With nearly seven million hospital operations performed each year in England and Wales and an annual NHS budget of > £1 billion, operating theatres are a significant expense [1]. As all stakeholders – patients, politicians, staff, managers – seek to maximise benefits from them, proper measurement of processes and outcomes becomes necessary.

Previously, we concluded that surgical operating list ‘efficiency’ is the completion of all the scheduled operations (that is, with no cancellations) whilst utilising properly the time available (that is, no under- or over-runs) [2, 3]. In response, Sanders et al. observed that this notion of ‘efficiency’ was possibly incomplete [4]. It is theoretically possible for two teams to be equally efficient, fully utilising their time without over-runs or cancellations, but one team consistently completes more work than the other. Thus, there is a need to define ‘productivity’ in addition to ‘efficiency’ to complete the picture of performance [5]. However it would seem challenging to develop a measure encompassing all surgical teams, undertaking as they do different combinations of procedures.

The word ‘productivity’ has various connotations in economics, engineering, or administration. The Organisation for Economic Co-operation and Development (OECD) offered more than 20 meanings, recognising that ‘productivity’ and ‘efficiency’ are often confused and emphasising that each industry needs to develop its own measures [6, 7]. For surgical operating lists, we therefore use the engineering sense: ‘efficiency’ measures how well the service functions (that is, work output for costs or effort); ‘productivity’ measures the output. It is theoretically possible for a service to be highly efficient but have low total work output, and conversely to work at high output, but extremely inefficiently [4, 5].
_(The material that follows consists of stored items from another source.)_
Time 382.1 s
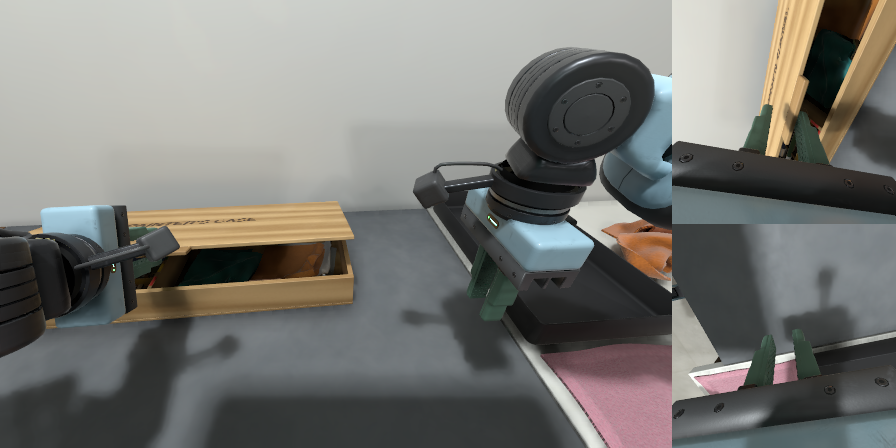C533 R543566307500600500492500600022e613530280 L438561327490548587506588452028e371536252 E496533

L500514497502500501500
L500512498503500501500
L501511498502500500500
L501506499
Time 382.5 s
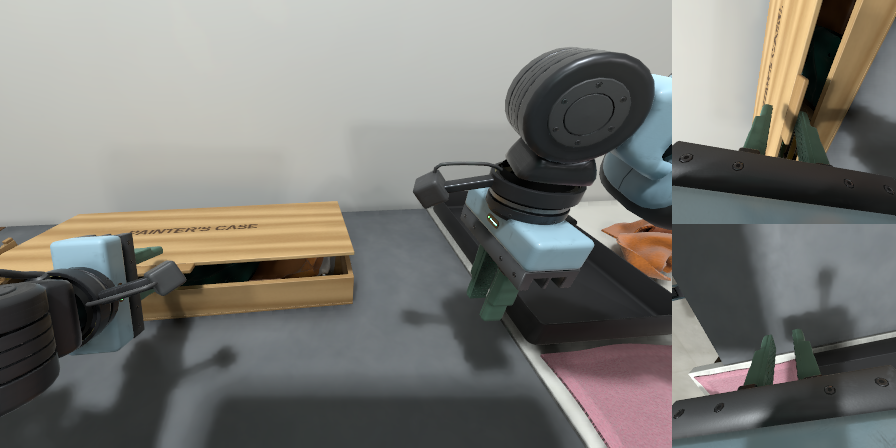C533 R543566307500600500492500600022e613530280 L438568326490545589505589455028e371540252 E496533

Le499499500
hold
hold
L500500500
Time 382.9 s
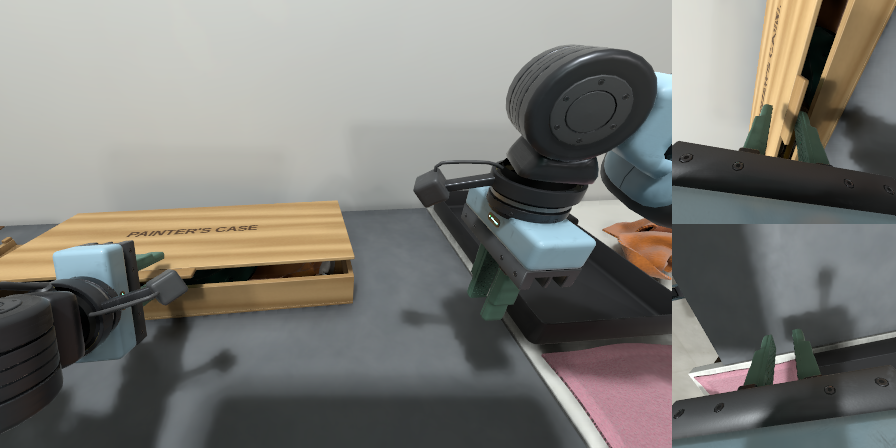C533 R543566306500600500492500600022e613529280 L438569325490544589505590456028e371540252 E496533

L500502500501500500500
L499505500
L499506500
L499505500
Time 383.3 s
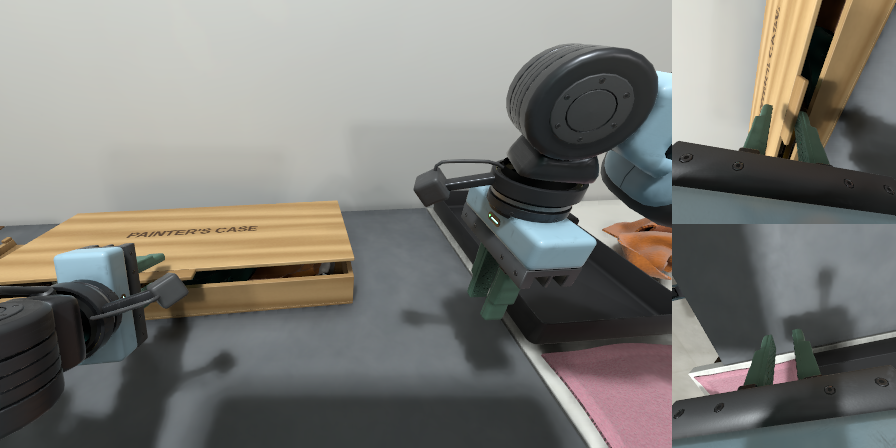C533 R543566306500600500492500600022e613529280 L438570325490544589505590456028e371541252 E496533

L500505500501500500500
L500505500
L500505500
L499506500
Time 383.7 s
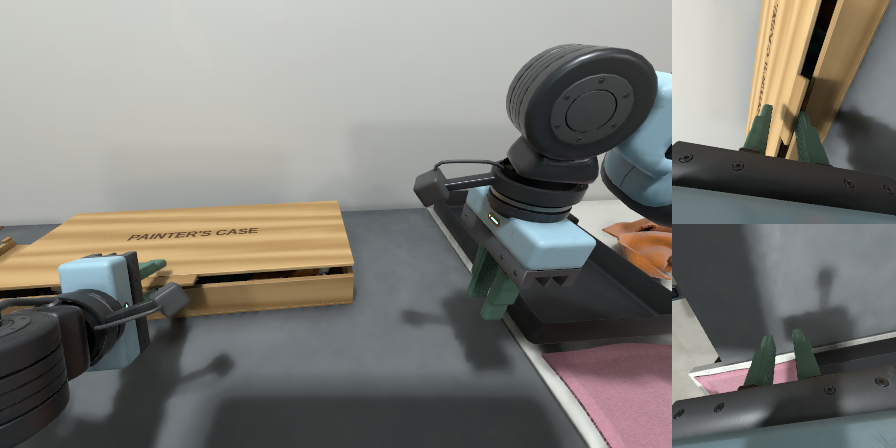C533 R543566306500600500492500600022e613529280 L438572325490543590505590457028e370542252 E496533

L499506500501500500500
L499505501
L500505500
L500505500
An objective measure of productivity would enable healthcare professionals to confirm they work as hard and effectively as reasonable within the time available, and help them achieve this aim. Other stakeholders such as patients, managers or politicians also need to be satisfied that the investments they make and the reliance they place in operating theatres are used as effectively as is reasonable.

Two measures of productivity that have been applied to hospital settings are ‘balanced scorecard’ and ‘data envelopment analysis’ (DEA). The former consists of first listing all relevant, desirable or possible (that is, quantitative and qualitative) measures of performance (such as utilisation, cancellation rates, complication rates, satisfaction, etc) and then assigning to each a score. While this encompasses a wide range of performance criteria, the scoring systems are necessarily arbitrary and weighting factors need to be employed, which may not be the same across all hospitals or even across different surgical teams [8, 9].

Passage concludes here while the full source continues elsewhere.